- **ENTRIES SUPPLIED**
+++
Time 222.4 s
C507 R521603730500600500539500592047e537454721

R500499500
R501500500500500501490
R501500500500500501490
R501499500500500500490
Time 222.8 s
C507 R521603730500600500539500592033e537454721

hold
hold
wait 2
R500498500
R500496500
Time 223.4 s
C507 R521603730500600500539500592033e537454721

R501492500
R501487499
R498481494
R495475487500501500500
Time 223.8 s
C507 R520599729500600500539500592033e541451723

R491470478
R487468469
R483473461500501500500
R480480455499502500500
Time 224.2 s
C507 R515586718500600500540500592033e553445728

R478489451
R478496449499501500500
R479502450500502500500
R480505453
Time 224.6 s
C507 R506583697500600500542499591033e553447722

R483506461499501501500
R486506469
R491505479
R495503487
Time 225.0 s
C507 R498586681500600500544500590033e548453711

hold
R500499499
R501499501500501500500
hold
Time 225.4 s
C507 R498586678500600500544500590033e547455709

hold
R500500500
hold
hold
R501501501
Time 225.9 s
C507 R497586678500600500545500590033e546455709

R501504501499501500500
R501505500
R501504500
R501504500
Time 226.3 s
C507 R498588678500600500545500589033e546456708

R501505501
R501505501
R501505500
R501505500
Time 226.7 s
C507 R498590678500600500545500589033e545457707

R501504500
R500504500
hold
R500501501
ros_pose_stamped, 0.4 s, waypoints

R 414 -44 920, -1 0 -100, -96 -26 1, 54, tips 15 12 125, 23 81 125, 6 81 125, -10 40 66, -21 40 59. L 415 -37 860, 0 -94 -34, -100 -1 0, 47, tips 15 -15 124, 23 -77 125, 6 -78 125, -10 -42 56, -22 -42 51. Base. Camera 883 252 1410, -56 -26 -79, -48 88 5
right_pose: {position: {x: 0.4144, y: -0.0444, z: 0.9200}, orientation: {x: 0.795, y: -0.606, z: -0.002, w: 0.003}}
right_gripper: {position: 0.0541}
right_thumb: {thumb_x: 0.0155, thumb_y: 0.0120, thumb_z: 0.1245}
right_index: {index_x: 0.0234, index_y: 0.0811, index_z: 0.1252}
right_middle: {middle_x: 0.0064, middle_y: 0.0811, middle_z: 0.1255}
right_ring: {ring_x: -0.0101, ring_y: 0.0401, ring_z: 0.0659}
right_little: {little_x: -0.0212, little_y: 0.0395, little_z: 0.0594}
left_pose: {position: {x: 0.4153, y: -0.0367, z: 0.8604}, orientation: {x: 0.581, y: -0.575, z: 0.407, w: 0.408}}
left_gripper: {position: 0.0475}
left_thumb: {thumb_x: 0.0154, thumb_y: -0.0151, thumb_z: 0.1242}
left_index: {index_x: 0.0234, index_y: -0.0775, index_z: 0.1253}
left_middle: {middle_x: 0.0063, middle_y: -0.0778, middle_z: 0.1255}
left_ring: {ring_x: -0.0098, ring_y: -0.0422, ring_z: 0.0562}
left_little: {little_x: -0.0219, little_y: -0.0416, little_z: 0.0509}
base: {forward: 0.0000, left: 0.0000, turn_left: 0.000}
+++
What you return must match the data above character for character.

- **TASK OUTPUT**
Time 222.4 s
C507 R521603730500600500539500592047e537454721

R500499500
R501500500500500501490
R501500500500500501490
R501499500500500500490
Time 222.8 s
C507 R521603730500600500539500592033e537454721

hold
hold
wait 2
R500498500
R500496500
Time 223.4 s
C507 R521603730500600500539500592033e537454721

R501492500
R501487499
R498481494
R495475487500501500500
Time 223.8 s
C507 R520599729500600500539500592033e541451723

R491470478
R487468469
R483473461500501500500
R480480455499502500500
Time 224.2 s
C507 R515586718500600500540500592033e553445728

R478489451
R478496449499501500500
R479502450500502500500
R480505453
Time 224.6 s
C507 R506583697500600500542499591033e553447722

R483506461499501501500
R486506469
R491505479
R495503487
Time 225.0 s
C507 R498586681500600500544500590033e548453711

hold
R500499499
R501499501500501500500
hold
Time 225.4 s
C507 R498586678500600500544500590033e547455709

hold
R500500500
hold
hold
R501501501
Time 225.9 s
C507 R497586678500600500545500590033e546455709

R501504501499501500500
R501505500
R501504500
R501504500
Time 226.3 s
C507 R498588678500600500545500589033e546456708

R501505501
R501505501
R501505500
R501505500
Time 226.7 s
C507 R498590678500600500545500589033e545457707

R501504500
R500504500
hold
R500501501
ros_pose_stamped, 0.4 s, waypoints

R 414 -44 920, -1 0 -100, -96 -26 1, 54, tips 15 12 125, 23 81 125, 6 81 125, -10 40 66, -21 40 59. L 415 -37 860, 0 -94 -34, -100 -1 0, 47, tips 15 -15 124, 23 -77 125, 6 -78 125, -10 -42 56, -22 -42 51. Base. Camera 883 252 1410, -56 -26 -79, -48 88 5
right_pose: {position: {x: 0.4144, y: -0.0444, z: 0.9200}, orientation: {x: 0.795, y: -0.606, z: -0.002, w: 0.003}}
right_gripper: {position: 0.0541}
right_thumb: {thumb_x: 0.0155, thumb_y: 0.0120, thumb_z: 0.1245}
right_index: {index_x: 0.0234, index_y: 0.0811, index_z: 0.1252}
right_middle: {middle_x: 0.0064, middle_y: 0.0811, middle_z: 0.1255}
right_ring: {ring_x: -0.0101, ring_y: 0.0401, ring_z: 0.0659}
right_little: {little_x: -0.0212, little_y: 0.0395, little_z: 0.0594}
left_pose: {position: {x: 0.4153, y: -0.0367, z: 0.8604}, orientation: {x: 0.581, y: -0.575, z: 0.407, w: 0.408}}
left_gripper: {position: 0.0475}
left_thumb: {thumb_x: 0.0154, thumb_y: -0.0151, thumb_z: 0.1242}
left_index: {index_x: 0.0234, index_y: -0.0775, index_z: 0.1253}
left_middle: {middle_x: 0.0063, middle_y: -0.0778, middle_z: 0.1255}
left_ring: {ring_x: -0.0098, ring_y: -0.0422, ring_z: 0.0562}
left_little: {little_x: -0.0219, little_y: -0.0416, little_z: 0.0509}
base: {forward: 0.0000, left: 0.0000, turn_left: 0.000}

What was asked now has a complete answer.